塩害が抑制されて橋梁などの構造物を長寿命化

2017年12月20日 発表

 NEXCO中日本(中日本高速道路)は12月20日、プロピオン酸ナトリウムを活用した新たな凍結防止剤を開発したと発表した。

 高速道路などでは冬期の走行における安全性を確保するため、以前から凍結防止剤として「塩化ナトリウム」を使用してきたが、1993年ごろからスパイクタイヤの使用が大幅に制限されたことなどを受け、塩化ナトリウムの使用量が増加。これに伴って橋梁の内部にある鉄筋などが塩害によって腐食するケースが増え、道路の劣化を抑制する凍結防止剤の検討が進められてきたという。

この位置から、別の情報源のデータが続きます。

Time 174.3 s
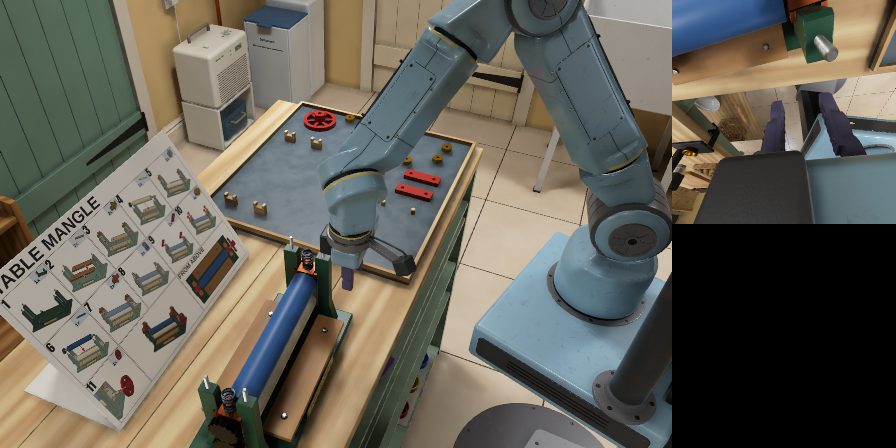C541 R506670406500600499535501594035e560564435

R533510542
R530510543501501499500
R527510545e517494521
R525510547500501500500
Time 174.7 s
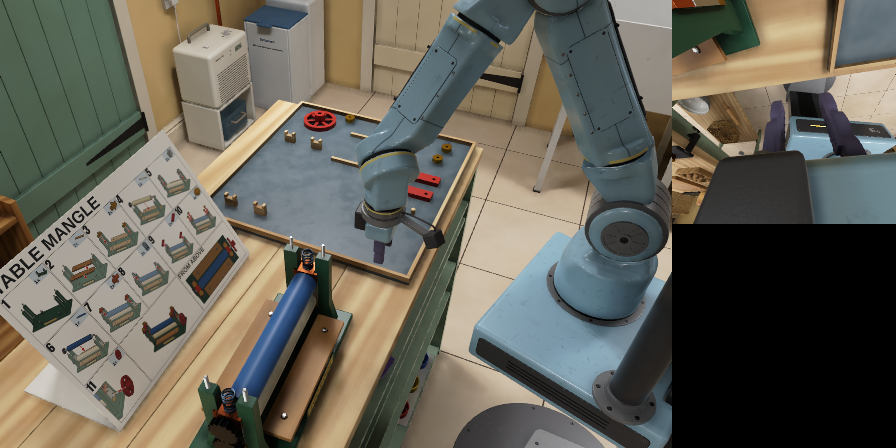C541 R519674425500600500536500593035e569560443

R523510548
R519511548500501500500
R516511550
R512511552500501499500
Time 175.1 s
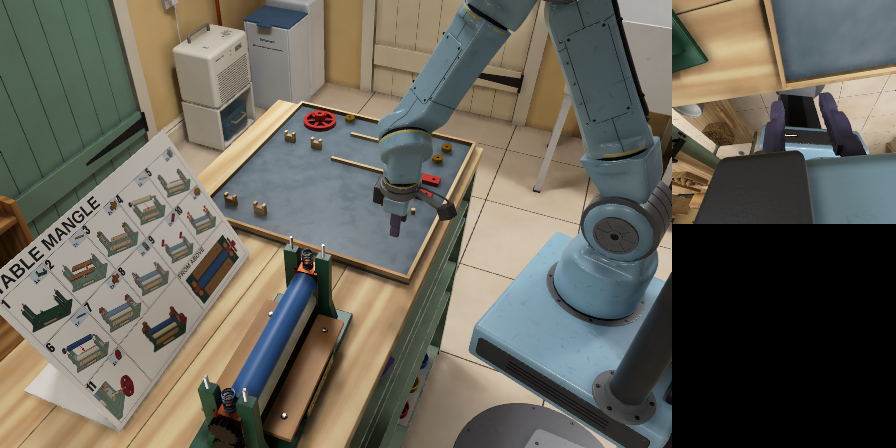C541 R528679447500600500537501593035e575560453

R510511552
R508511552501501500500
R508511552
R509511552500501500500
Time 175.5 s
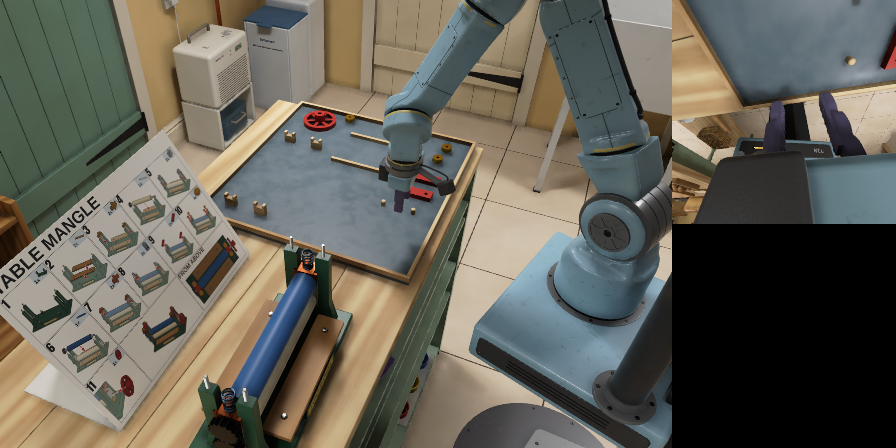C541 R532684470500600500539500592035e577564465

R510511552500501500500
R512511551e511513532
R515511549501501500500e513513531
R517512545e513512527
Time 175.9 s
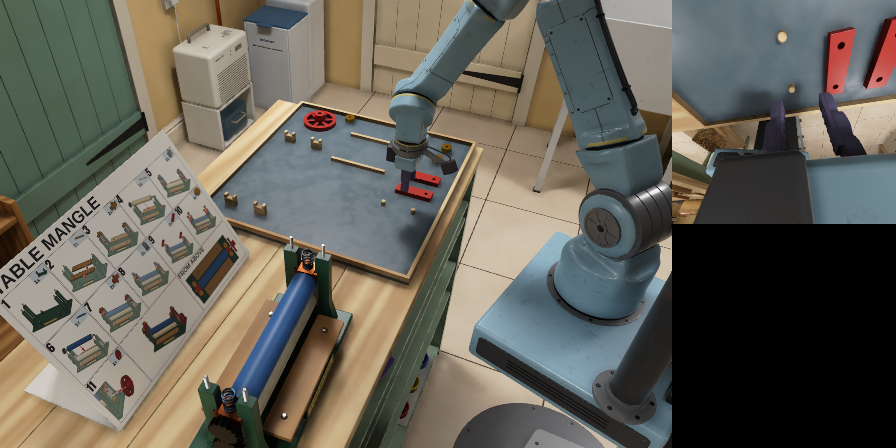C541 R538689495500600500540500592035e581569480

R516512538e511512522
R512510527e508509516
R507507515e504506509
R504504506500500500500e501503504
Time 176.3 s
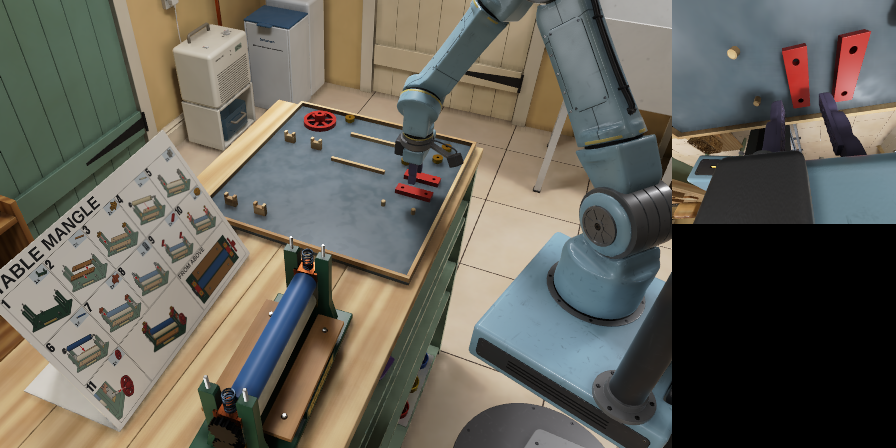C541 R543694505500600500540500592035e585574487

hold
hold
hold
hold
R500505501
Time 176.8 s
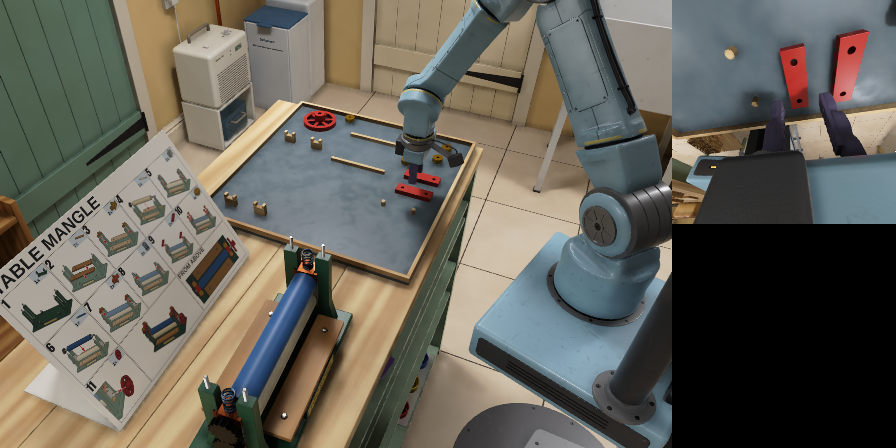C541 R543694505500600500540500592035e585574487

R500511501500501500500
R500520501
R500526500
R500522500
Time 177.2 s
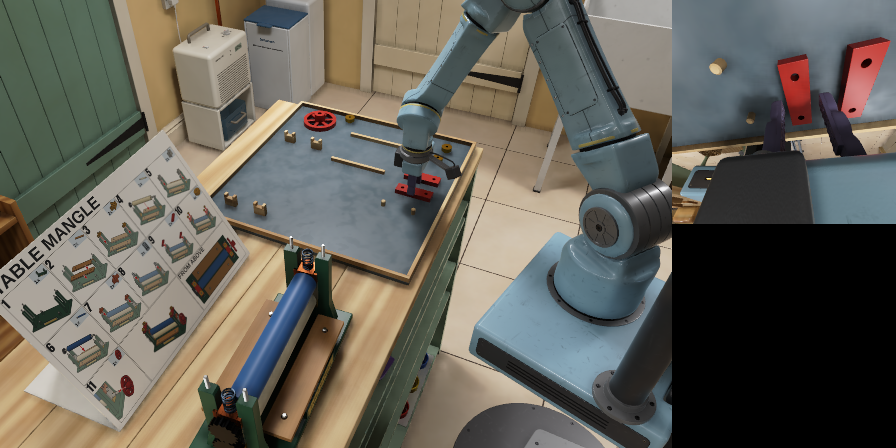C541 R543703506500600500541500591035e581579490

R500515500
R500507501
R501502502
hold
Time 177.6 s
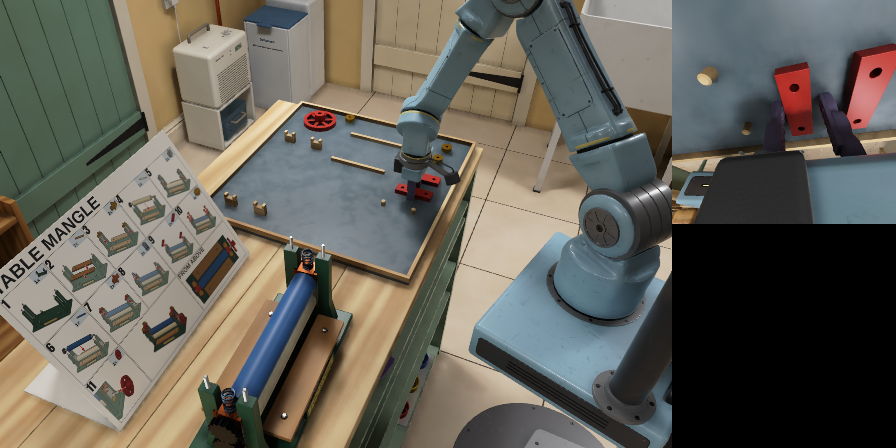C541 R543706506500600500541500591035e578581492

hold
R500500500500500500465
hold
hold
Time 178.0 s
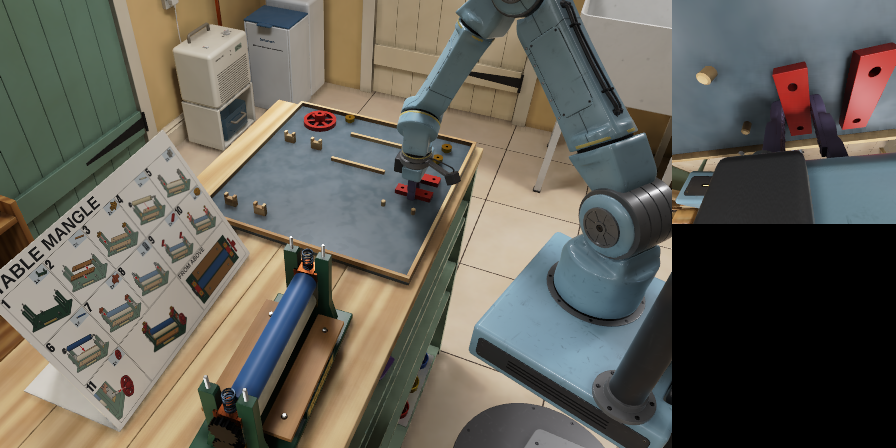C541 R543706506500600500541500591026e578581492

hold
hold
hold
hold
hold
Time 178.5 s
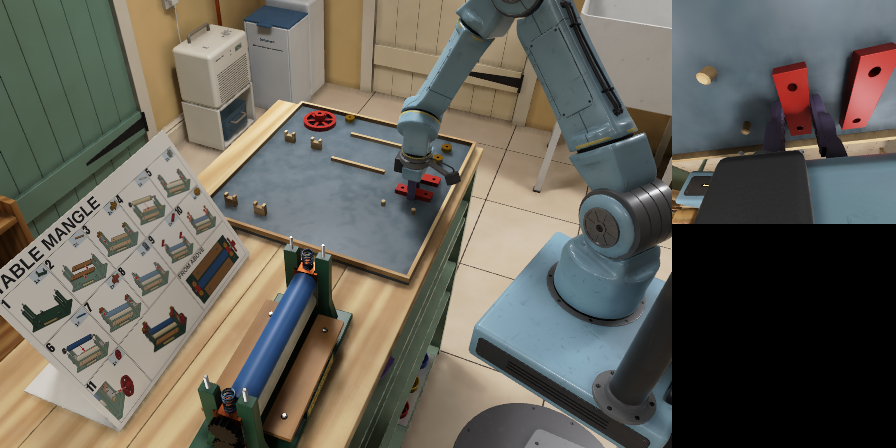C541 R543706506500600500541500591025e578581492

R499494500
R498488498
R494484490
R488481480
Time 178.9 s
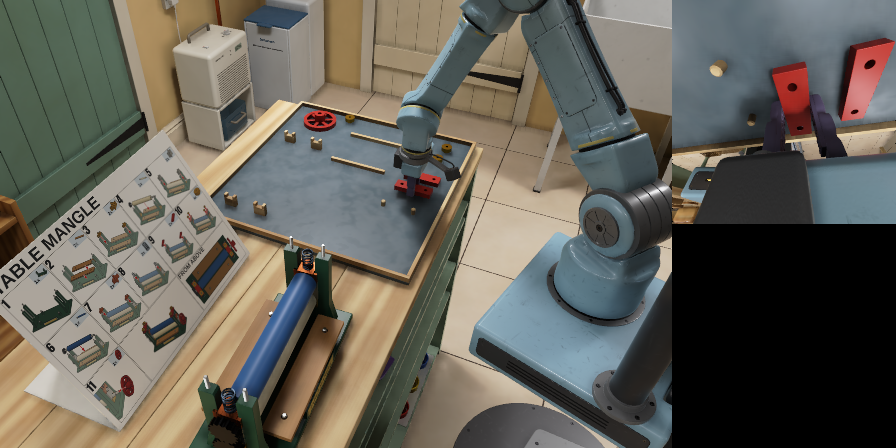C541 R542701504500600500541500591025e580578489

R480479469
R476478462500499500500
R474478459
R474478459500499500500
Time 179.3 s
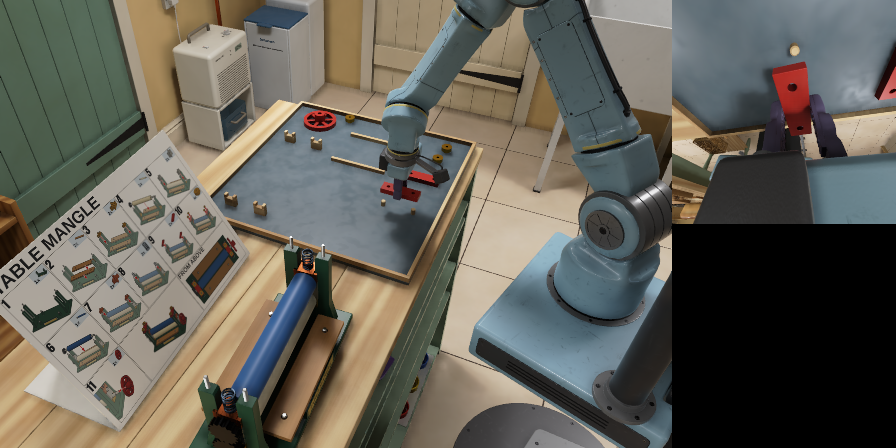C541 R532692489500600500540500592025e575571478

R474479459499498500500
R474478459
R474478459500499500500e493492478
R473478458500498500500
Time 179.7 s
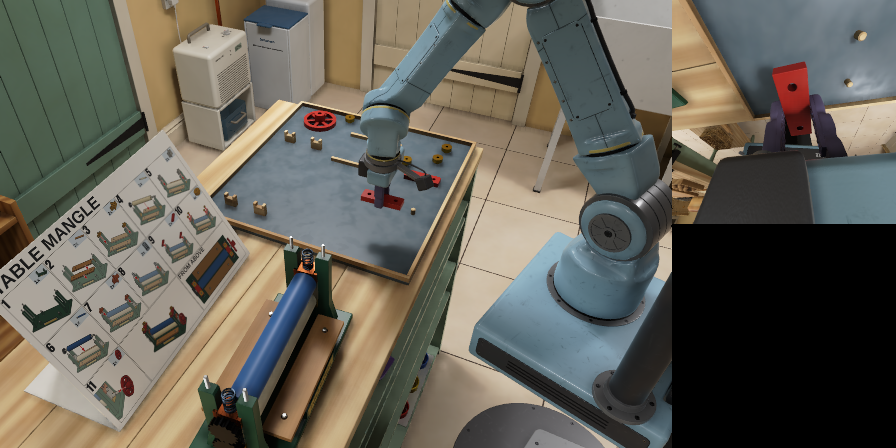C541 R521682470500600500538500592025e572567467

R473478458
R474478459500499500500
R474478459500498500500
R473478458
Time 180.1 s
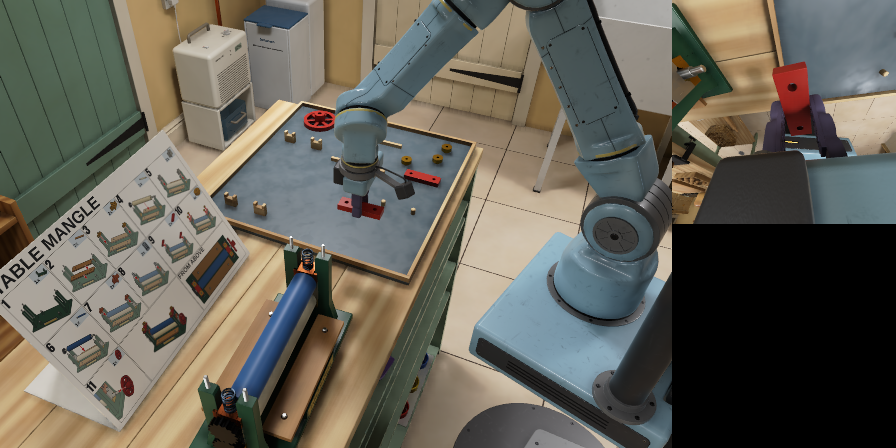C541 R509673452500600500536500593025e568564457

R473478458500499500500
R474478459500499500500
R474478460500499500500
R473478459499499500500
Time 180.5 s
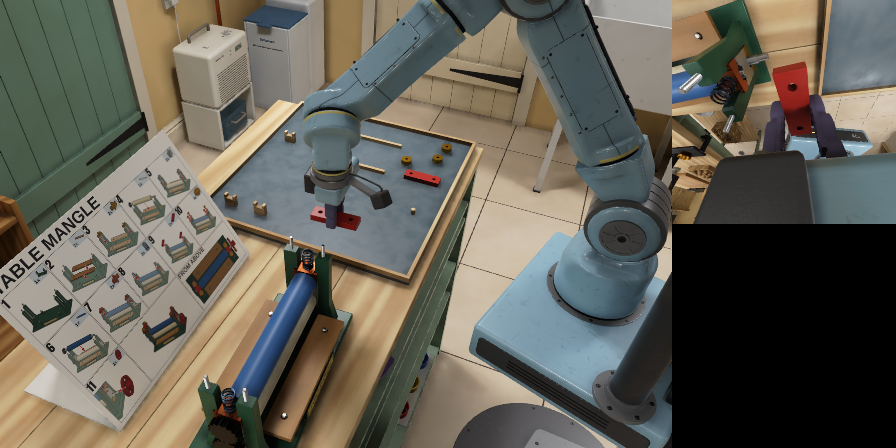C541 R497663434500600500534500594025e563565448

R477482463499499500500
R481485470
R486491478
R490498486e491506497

 富山県立大学、土木研究所寒地土木研究所と共同で開発を実施してきた新しい凍結防止剤では、塩化ナトリウムよりも金属腐食抑制効果に優れるプロピオン酸ナトリウムを採用。2015年度から現場での適用性を検討してきた。

 開発では経済性を考慮して、プロピオン酸ナトリウムを塩化ナトリウムと混合して使用する前提としてきたが、金属腐食性試験では比較試料として蒸留水、塩化ナトリウム、塩化カルシウムを使い、プロピオン酸ナトリウムと腐食減少量(mdd)を比較。蒸留水は8.6、塩化ナトリウムは22.5、塩化カルシウムは27.5、プロピオン酸ナトリウムは0.3という数値で、ほとんど金属腐食しないという結果が出た。また、プロピオン酸ナトリウムと塩化ナトリウムを混合した場合でも、重量比が2:8~1:9の間で蒸留水と同等という結果となり、金属腐食の進行を大幅に抑えられると結論づけられている。

 また、濃度20%の水溶液で実施した凝固点測定では、塩化ナトリウムの凝固点が-19.8℃、プロピオン酸ナトリウムが-17.0℃となり、プロピオン酸ナトリウムと塩化ナトリウム混合物(重量比8:2)は-18.9℃と、塩化ナトリウムの凝固点に近いことが分かった。

 このほかに作業性では、雪氷作業基地で市場に流通している粉末状のプロピオン酸ナトリウムを使用して水溶液を作製した結果、プロピオン酸ナトリウムが全体に飛散して作業性が著しく悪化。このため、プロピオン酸ナトリウムの形状を粉末状から1mm程度の顆粒状に変更して材料飛散の課題を解決したという。

 このような室内試験や雪氷作業基地における事前検討の結果から、塩化ナトリウムの一部をプロピオン酸ナトリウムに置き換えることで費用対効果の高い凍結防止剤として適用できる可能性が見出され、プロピオン酸ナトリウムを活用した新しい凍結防止剤を使うことで、橋梁などの塩害を抑制。構造物の長寿命化によってLCC(ライフサイクルコスト)の低減が期待されるとしている。

 今後は本線での試行散布を実施して、現場での課題への対応や効果の検証を行なう予定となっている。

 なお、プロピオン酸ナトリウム(分子式:CH3CH2COONa)は細菌や真菌の増殖を抑制する効果を持ち、主に食品保存料として使用されているプロピオン酸のナトリウム塩。国内における年間使用量は約36t。